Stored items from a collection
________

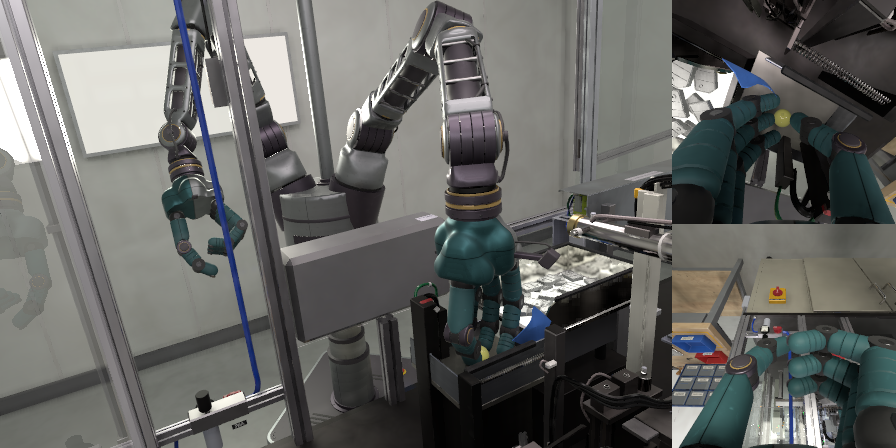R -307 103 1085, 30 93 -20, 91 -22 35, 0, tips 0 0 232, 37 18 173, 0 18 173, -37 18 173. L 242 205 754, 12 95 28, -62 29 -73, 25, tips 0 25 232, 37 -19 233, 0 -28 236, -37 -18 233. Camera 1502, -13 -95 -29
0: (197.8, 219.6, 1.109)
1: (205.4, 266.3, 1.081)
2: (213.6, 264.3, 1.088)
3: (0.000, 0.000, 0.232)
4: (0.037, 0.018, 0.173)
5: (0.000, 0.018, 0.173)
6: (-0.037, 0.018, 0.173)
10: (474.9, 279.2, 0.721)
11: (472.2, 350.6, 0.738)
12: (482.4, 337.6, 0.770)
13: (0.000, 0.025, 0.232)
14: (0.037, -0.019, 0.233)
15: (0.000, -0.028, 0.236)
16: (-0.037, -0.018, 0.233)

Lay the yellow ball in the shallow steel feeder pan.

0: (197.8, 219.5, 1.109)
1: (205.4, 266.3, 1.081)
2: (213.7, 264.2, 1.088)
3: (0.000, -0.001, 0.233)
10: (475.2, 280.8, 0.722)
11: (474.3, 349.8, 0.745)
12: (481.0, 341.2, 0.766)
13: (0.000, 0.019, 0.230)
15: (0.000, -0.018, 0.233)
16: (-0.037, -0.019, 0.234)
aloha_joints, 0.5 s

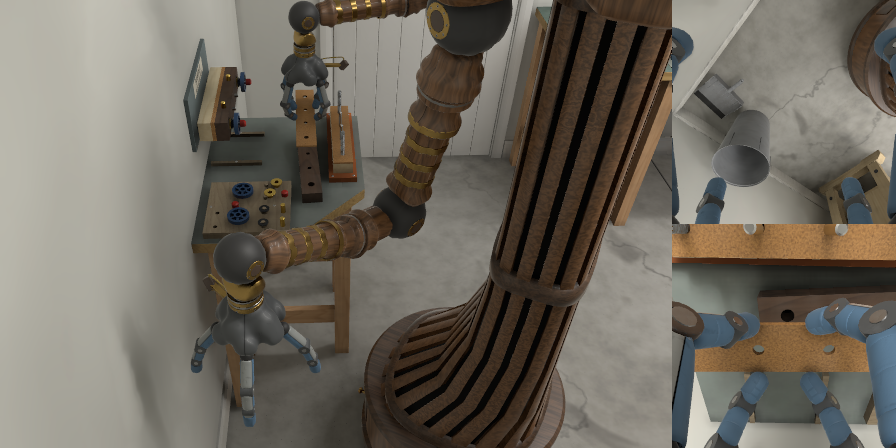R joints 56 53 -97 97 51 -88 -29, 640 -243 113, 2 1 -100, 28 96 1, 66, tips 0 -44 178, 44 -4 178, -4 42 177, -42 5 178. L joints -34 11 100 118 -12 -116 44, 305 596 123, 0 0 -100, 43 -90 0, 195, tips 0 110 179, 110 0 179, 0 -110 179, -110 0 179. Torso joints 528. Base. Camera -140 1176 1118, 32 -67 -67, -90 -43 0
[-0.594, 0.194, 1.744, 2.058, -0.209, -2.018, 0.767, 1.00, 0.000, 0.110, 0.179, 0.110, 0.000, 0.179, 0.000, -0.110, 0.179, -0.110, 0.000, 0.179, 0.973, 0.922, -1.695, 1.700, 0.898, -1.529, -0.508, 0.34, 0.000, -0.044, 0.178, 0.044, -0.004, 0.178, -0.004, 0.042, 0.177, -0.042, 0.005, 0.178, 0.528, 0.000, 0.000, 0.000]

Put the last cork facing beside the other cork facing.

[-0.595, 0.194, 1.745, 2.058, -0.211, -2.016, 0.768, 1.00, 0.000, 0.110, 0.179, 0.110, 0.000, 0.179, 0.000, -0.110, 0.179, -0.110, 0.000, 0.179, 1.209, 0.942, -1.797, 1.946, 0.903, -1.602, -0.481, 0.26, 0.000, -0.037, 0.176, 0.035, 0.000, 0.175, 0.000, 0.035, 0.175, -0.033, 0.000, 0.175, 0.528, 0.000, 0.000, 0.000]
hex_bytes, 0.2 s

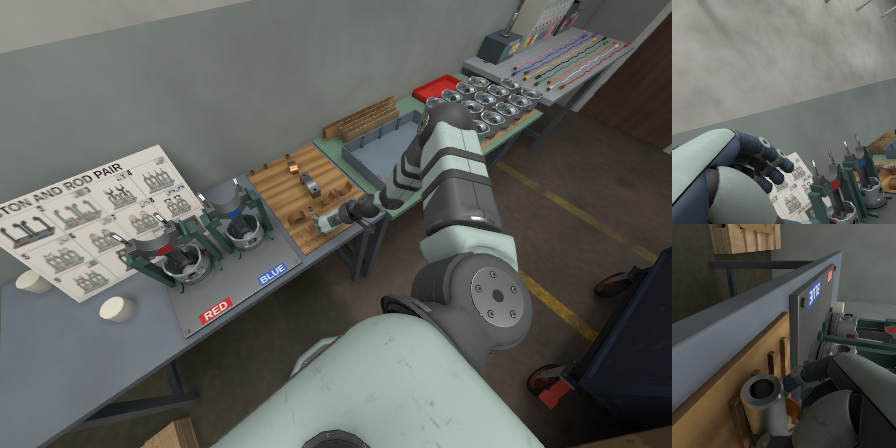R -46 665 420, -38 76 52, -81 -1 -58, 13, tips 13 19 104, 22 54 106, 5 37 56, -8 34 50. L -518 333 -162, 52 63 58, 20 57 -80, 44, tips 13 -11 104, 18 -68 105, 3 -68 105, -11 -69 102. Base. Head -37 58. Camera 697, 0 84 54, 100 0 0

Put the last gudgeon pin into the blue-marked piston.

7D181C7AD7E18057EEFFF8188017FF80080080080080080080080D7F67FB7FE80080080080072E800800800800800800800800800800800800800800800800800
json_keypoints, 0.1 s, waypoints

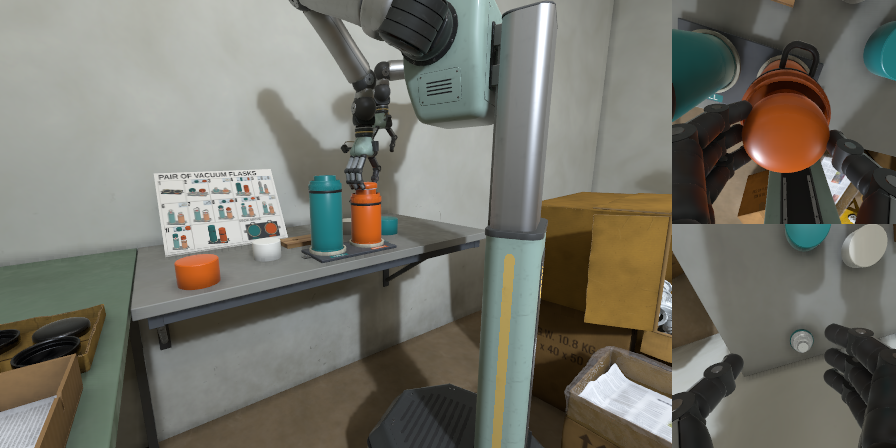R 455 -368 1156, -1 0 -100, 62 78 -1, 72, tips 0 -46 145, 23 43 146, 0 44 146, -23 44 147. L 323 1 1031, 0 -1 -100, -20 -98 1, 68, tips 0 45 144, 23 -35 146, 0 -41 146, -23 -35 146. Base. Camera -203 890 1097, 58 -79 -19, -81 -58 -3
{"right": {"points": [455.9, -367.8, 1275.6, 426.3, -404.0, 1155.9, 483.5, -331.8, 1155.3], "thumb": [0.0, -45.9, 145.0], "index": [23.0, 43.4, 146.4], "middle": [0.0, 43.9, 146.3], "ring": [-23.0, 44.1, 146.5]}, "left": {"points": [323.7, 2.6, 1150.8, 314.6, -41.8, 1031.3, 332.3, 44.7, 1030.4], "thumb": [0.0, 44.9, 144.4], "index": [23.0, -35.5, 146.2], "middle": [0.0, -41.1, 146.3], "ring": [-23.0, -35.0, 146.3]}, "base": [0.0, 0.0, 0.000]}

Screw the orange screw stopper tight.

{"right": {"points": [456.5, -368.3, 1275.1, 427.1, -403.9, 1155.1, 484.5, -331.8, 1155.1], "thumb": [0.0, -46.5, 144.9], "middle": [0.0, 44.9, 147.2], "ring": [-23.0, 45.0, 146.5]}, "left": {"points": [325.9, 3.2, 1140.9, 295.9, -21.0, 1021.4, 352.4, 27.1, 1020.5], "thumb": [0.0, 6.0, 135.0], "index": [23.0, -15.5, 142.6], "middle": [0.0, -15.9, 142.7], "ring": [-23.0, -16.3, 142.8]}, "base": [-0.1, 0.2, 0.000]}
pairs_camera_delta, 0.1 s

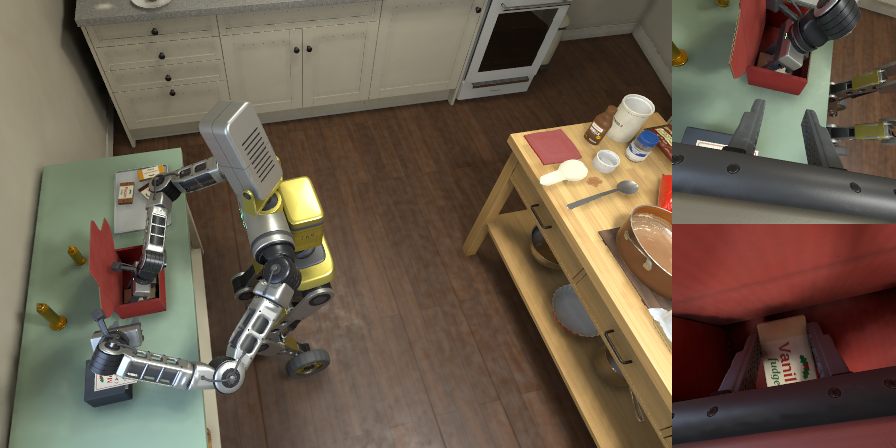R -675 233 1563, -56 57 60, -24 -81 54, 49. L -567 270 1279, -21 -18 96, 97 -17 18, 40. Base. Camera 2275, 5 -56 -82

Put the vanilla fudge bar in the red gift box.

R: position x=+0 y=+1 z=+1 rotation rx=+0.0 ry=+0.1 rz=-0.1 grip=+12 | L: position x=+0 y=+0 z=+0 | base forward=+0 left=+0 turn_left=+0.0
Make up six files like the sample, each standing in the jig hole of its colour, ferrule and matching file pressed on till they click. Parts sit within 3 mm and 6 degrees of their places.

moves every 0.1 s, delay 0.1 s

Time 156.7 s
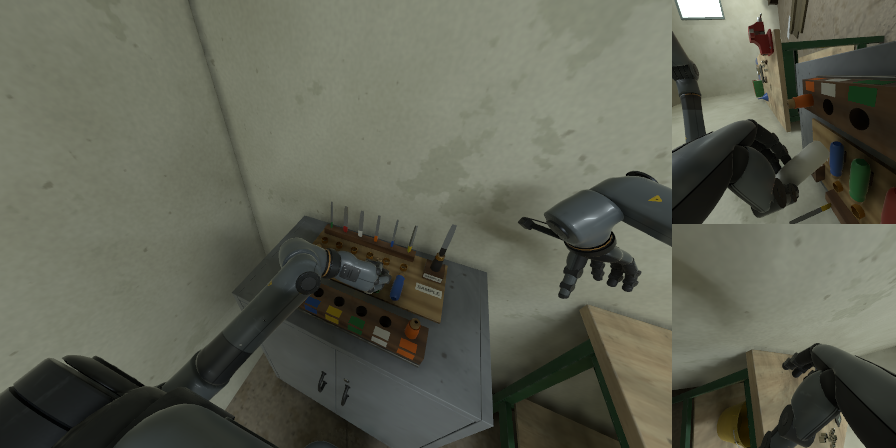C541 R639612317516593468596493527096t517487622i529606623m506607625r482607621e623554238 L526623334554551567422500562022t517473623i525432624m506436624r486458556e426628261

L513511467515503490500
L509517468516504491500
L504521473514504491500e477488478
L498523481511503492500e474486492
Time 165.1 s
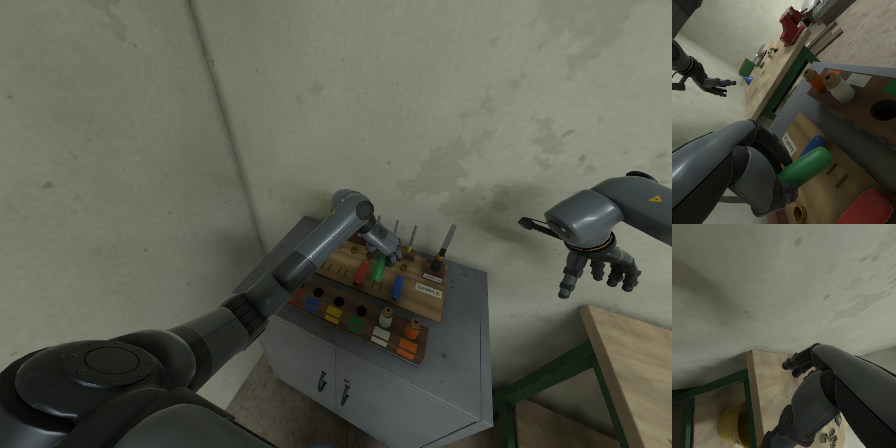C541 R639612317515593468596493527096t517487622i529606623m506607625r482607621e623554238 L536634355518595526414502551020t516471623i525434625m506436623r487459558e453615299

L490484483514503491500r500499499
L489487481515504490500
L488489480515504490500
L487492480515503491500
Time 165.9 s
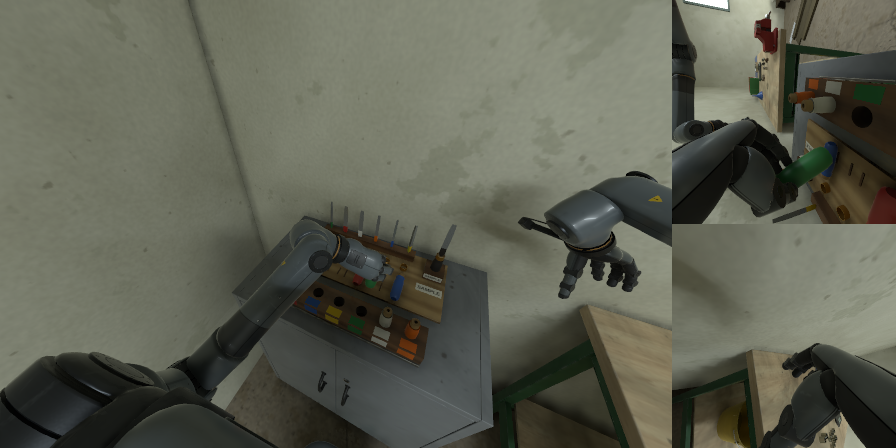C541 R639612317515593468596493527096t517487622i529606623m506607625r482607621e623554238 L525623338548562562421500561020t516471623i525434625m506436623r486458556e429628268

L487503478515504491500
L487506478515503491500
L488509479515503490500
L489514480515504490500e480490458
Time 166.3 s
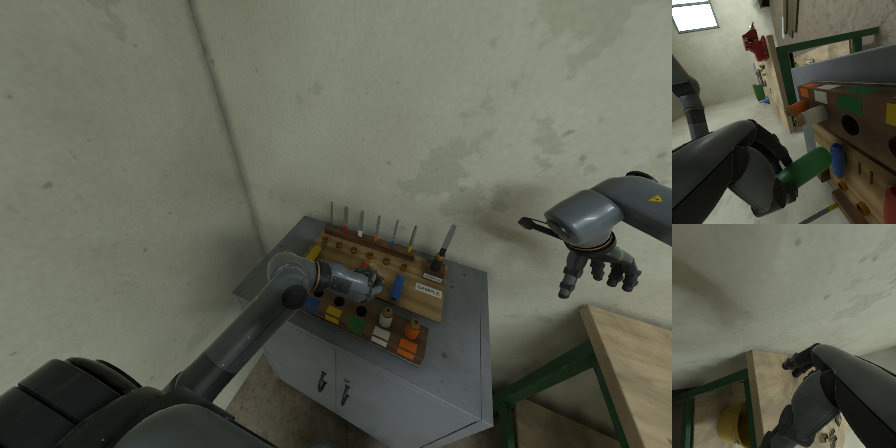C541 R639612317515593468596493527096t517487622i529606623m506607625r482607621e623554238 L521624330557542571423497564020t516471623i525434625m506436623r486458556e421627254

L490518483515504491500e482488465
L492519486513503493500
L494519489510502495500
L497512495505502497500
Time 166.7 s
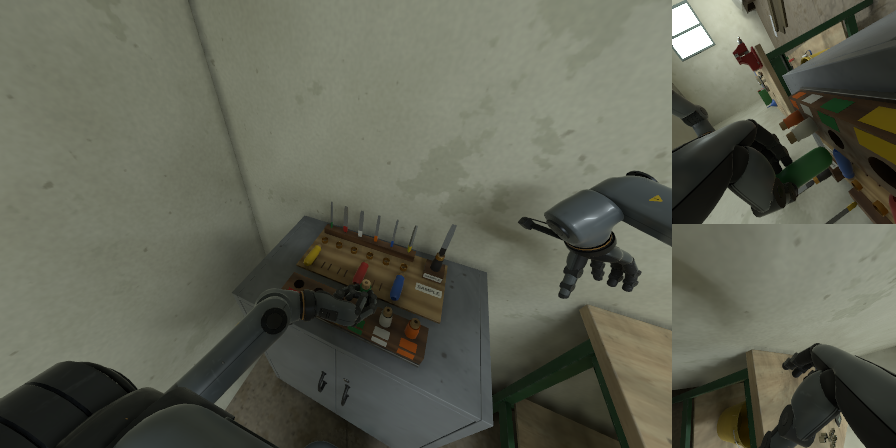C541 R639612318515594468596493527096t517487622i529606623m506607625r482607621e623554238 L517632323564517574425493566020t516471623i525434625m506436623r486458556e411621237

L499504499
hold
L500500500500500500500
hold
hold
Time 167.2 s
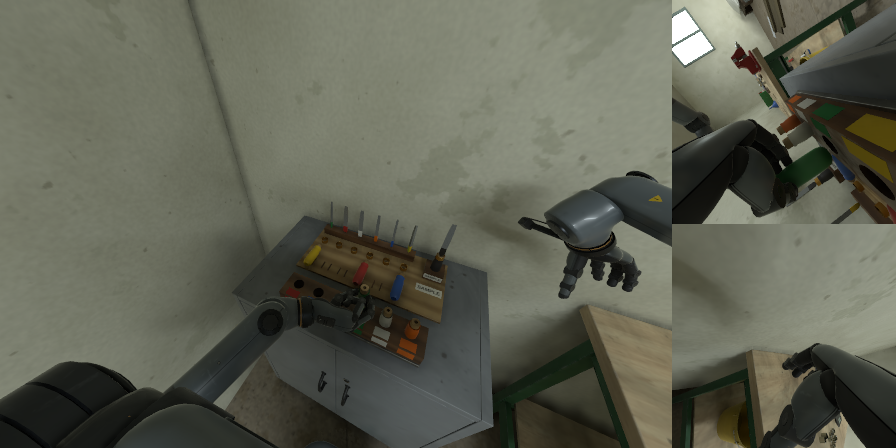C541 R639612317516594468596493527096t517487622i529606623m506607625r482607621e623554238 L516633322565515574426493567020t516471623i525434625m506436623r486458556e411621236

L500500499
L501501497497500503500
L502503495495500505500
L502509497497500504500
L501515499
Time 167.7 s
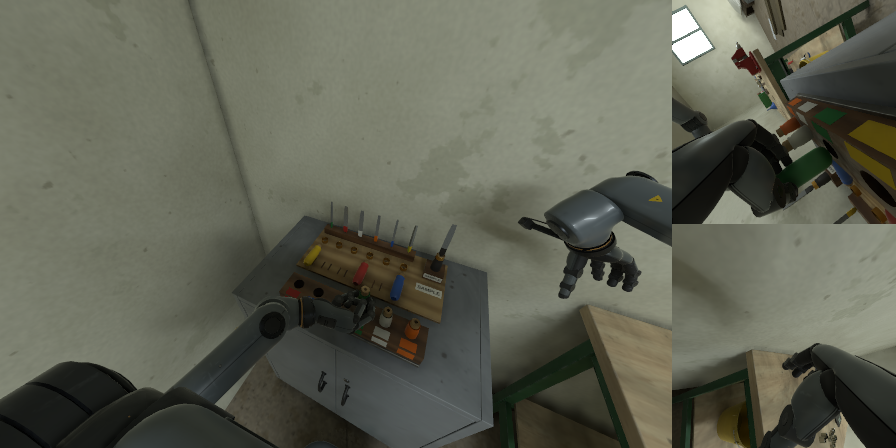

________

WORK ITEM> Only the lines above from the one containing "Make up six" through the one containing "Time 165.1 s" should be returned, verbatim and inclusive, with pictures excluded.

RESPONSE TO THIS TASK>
Make up six files like the sample, each standing in the jig hole of its colour, ferrule and matching file pressed on till they click. Parts sit within 3 mm and 6 degrees of their places.

moves every 0.1 s, delay 0.1 s

Time 156.7 s
C541 R639612317516593468596493527096t517487622i529606623m506607625r482607621e623554238 L526623334554551567422500562022t517473623i525432624m506436624r486458556e426628261

L513511467515503490500
L509517468516504491500
L504521473514504491500e477488478
L498523481511503492500e474486492
Time 165.1 s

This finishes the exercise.